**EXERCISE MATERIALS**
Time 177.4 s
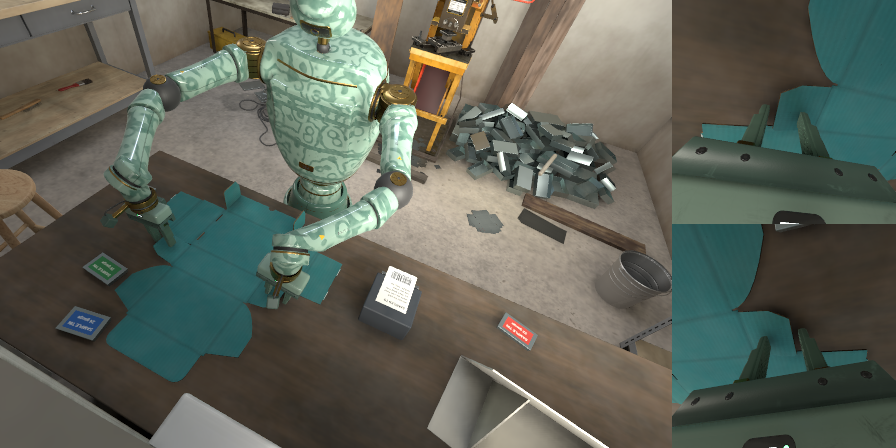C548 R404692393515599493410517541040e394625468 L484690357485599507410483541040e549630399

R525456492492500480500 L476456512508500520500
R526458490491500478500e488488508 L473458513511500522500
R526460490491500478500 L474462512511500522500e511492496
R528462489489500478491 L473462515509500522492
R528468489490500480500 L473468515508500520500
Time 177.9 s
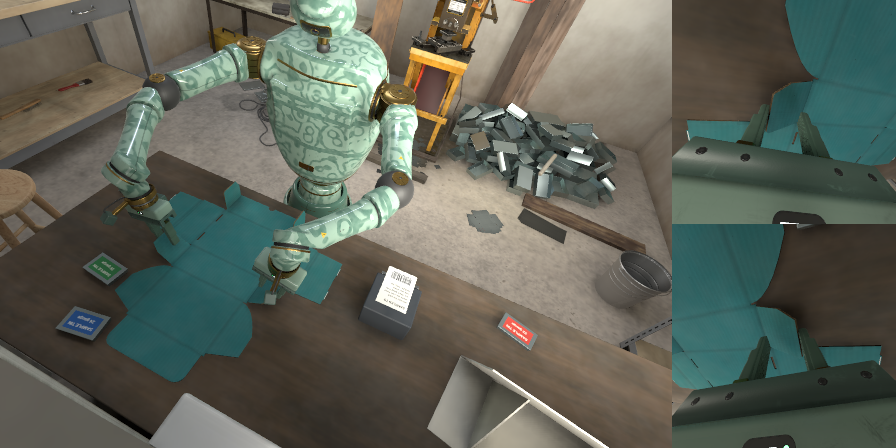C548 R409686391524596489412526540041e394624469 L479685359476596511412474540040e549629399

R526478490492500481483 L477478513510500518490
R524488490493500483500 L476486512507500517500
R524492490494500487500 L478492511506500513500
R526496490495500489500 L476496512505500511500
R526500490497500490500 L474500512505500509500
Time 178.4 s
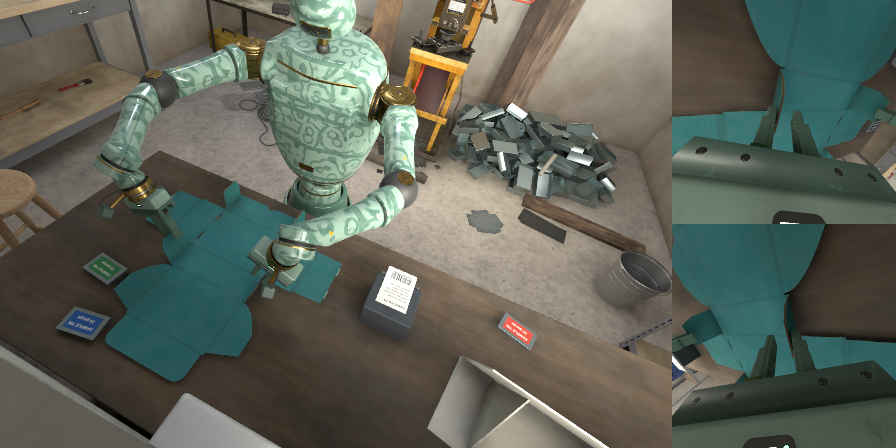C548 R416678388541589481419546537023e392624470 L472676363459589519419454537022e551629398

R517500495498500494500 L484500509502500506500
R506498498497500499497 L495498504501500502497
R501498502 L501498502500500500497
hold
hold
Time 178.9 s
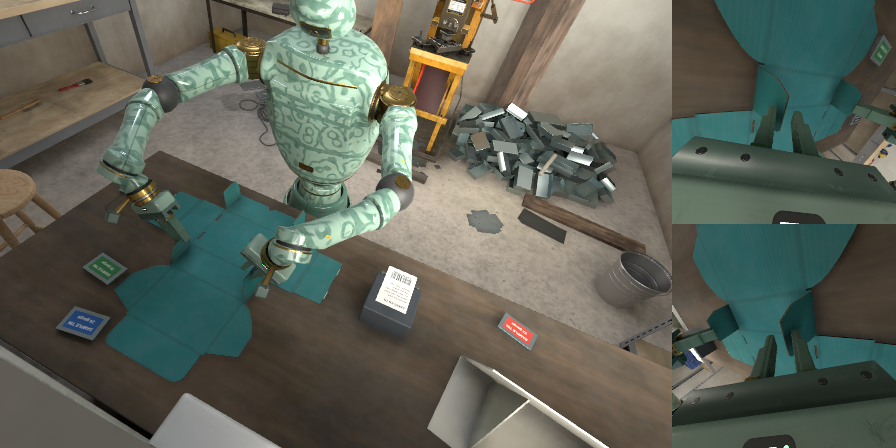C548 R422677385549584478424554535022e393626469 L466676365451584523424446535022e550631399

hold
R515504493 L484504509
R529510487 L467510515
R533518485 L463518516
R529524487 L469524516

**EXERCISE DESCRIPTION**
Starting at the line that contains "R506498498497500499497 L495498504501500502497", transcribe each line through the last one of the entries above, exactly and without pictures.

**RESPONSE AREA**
R506498498497500499497 L495498504501500502497
R501498502 L501498502500500500497
hold
hold
Time 178.9 s
C548 R422677385549584478424554535022e393626469 L466676365451584523424446535022e550631399

hold
R515504493 L484504509
R529510487 L467510515
R533518485 L463518516
R529524487 L469524516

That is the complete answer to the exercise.